Ökologie: Elbfische schnappen nach Luft
Heißes Wetter lässt Sauerstoffgehalt unter kritischen Wert sinken. Fischer berichten von Fangeinbußen. Kraftwerk seit Tagen gedrosselt. Kein Problem für Weser.
In der Elbe hat sich wieder ein Sauerstoffloch aufgetan. An zwei von drei Mess-Stellen in Hamburg ist der Gasanteil im Wasser am Donnerstag erstmals in diesem Sommer unter den für Fische erträglichen Wert gesunken. Weil das Elbwasser so warm ist, hat ein Heizkraftwerk von Vattenfall bereits Ende Juni seine Leistung gedrosselt. An Ems und Weser gibt es keine Probleme mit dem Sauerstoffgehalt.
Umweltschützer machen für das Sauerstoffloch die jüngste Elbvertiefung Ende 1999 verantwortlich. Tatsächlich gibt es zumindest eine zeitliche Koinzidenz zwischen dieser Vertiefung und dem Sauerstoffloch. Das Thema spielt auch eine Rolle bei der Diskussion über eine weitere Vertiefung. Die Umweltverbände WWF und BUND wollen der Hamburger Wirtschaftsbehörde am Freitag ihre Stellungnahme zu den Plänen überreichen. Das Konzept für die Vertiefung hatte schon zweimal überarbeitet werden müssen.

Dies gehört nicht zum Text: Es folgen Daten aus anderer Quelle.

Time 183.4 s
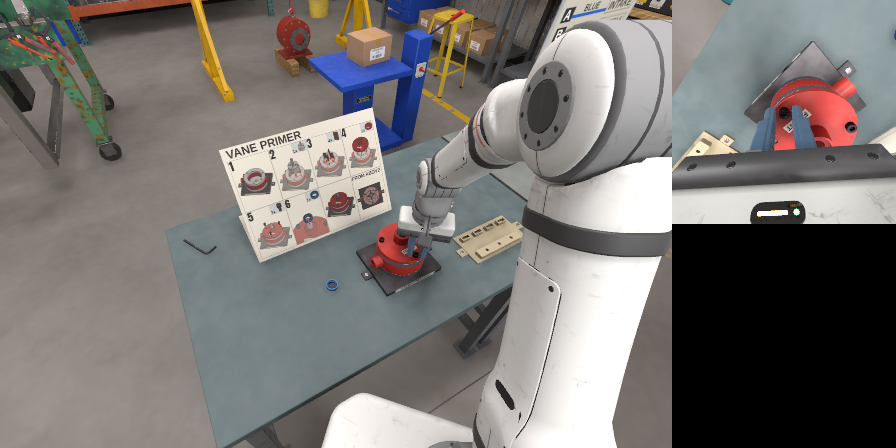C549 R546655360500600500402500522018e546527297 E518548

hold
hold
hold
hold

Die drei Fischer, die noch von der Elbe leben, erfahren die ökologischen Veränderungen direkt. "Der Fang ist drastisch eingebrochen und die Fische in der Bünn drohten zu ersticken", berichtet der Fischer Walter Zeeck. "Wir haben den Fangplatz Wittenbergen fluchtartig verlassen, um mit unserem gehälterten, lebenden Fang in sauerstoffreicheres Wasser auszuweichen." Zeecks Kutter verfügt über Schlitze im Kiel, die seinen Fang mit frischem Wasser versorgen.

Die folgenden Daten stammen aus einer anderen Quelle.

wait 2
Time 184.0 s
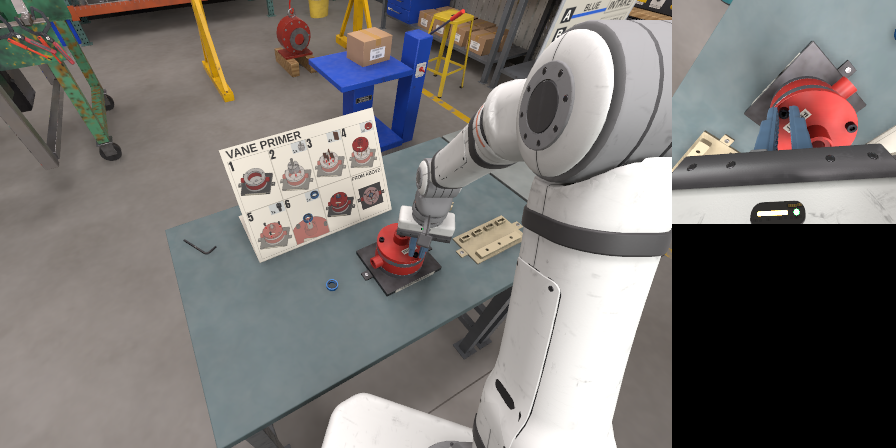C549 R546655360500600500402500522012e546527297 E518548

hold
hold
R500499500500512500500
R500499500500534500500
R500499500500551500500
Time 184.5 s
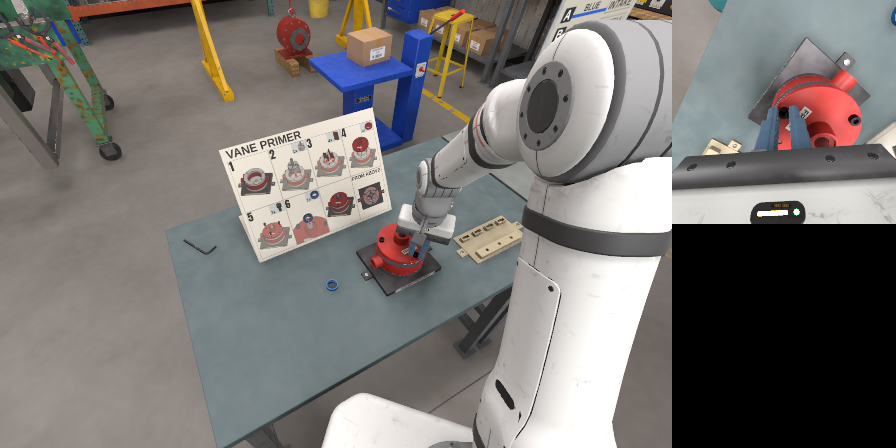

Jedes Jahr im Sommer sinkt der Sauerstoffgehalt des Elbwassers unter drei Milligramm pro Liter.
Mit der Wende, als das Elbwasser immer sauberer wurde, wurde das Loch kleiner: Der Sauerstoffgehalt sank weniger drastisch und über einen kürzeren Zeitraum.

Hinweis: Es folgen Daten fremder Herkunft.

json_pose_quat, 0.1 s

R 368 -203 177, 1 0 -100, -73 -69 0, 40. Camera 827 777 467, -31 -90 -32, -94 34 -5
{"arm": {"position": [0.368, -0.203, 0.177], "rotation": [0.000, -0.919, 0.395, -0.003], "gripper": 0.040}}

Mit der Elbvertiefung 1999 verschlechterte sich die Lage wieder.
Eine Renaturierung, zumindest in Teilen, die dem Fluss Überschwemmungs- und Flachwassergebiete zurückgibt, soll den Fischen wieder Luft verschaffen. Dafür gibt es konkrete Pläne. Diskutiert wird ein Umweg für Fische um den Hamburger Hafen herum.
Seinen Fang aus Aalen und Zandern konnte Zeeck zwar retten; solange das warme Wetter jedoch andauert, muss er sich darauf beschränken, sein Boot zu warten. Denn der Fangplatz vor Wittenbergen ist der letzte, den ihm die vielen Elbvertiefungen übrig gelassen haben. "Dieser Fischbestand ist jetzt ernsthaft bedroht und wird sich nach aller Erfahrung in diesem Jahr nicht mehr erholen", sagt Zeeck.
Der Sauerstoffanteil sinkt im Sommer regelmäßig unter die kritische Grenze von drei Milligramm pro Liter. Der Mechanismus, der dazu führt, beginnt auf den überdüngten Äckern, von denen Nährstoffe in den Strom gespült werden. Sie lassen Algen gedeihen, die im flachen Strom in den Hafen gespült werden, wo das Flussbett dann schlagartig zehn Meter tiefer wird. Dort unten ist es finster. Ohne Licht sterben die Algen und verrotten unter Verbrauch von Sauerstoff. Behörden und Umweltschützer streiten darüber, ob die Düngung oder die Vertiefung der entscheidende Faktor ist.
Weil auch die Sedimentationsdynamik der Elbe seit der jüngsten Vertiefung aus dem Ruder gelaufen ist, arbeitet das Hamburger Hafenamt (HPA) an einem Tideelbekonzept, das dem Strom Flachwasserzonen zurückgeben soll. Dann gäbe es auch für Zeeck und dessen Kollegen wieder ein paar mehr Fanggründe. Trotz alledem hofft der Fischer, "dass mal ein vernünftiges Hafenkonzept kommt und die großen Schiffe nach Wilhelmshaven fahren."